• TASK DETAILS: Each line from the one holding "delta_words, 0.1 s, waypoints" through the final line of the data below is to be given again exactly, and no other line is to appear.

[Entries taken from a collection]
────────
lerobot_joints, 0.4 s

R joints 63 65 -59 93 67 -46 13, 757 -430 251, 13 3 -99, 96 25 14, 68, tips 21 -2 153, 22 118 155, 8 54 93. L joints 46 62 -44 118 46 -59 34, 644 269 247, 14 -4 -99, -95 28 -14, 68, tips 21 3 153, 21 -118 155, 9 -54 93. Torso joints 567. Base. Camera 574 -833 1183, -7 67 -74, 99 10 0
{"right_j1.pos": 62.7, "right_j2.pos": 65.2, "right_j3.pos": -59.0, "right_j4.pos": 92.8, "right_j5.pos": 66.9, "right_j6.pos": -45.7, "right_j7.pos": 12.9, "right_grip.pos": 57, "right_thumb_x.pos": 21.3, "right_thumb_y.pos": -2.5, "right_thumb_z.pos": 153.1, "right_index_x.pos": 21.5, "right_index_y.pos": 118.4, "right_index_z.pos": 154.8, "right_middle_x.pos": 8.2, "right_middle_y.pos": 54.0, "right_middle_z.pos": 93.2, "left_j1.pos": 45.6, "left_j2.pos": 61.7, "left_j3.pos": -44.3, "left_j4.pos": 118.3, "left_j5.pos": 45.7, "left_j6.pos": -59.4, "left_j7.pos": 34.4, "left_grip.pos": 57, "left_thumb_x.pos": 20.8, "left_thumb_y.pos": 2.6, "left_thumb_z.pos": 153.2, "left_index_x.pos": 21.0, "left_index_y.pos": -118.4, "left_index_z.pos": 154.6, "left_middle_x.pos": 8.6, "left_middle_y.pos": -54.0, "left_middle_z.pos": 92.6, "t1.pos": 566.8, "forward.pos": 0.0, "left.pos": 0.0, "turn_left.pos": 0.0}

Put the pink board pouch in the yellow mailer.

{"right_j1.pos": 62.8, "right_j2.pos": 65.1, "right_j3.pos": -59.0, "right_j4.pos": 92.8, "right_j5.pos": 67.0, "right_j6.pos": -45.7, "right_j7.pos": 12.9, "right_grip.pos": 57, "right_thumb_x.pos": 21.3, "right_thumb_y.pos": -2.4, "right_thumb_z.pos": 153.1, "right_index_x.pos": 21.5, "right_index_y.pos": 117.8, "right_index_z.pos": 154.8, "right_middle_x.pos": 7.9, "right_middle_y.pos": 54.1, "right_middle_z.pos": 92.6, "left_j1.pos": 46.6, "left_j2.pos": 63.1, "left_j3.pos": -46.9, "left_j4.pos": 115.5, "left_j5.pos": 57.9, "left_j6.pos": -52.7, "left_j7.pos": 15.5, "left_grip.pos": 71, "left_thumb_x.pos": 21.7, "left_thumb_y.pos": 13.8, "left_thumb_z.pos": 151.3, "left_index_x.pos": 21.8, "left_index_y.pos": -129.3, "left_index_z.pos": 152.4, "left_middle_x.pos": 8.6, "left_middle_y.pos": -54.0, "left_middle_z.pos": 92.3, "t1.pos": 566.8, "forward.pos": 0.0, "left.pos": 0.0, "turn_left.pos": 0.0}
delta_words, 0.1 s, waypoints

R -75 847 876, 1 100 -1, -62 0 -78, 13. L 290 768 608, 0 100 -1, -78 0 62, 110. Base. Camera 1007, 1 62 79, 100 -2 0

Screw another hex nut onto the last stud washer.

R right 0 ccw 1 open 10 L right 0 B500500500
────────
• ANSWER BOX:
delta_words, 0.1 s, waypoints

R -75 847 876, 1 100 -1, -62 0 -78, 13. L 290 768 608, 0 100 -1, -78 0 62, 110. Base. Camera 1007, 1 62 79, 100 -2 0

Screw another hex nut onto the last stud washer.

R right 0 ccw 1 open 10 L right 0 B500500500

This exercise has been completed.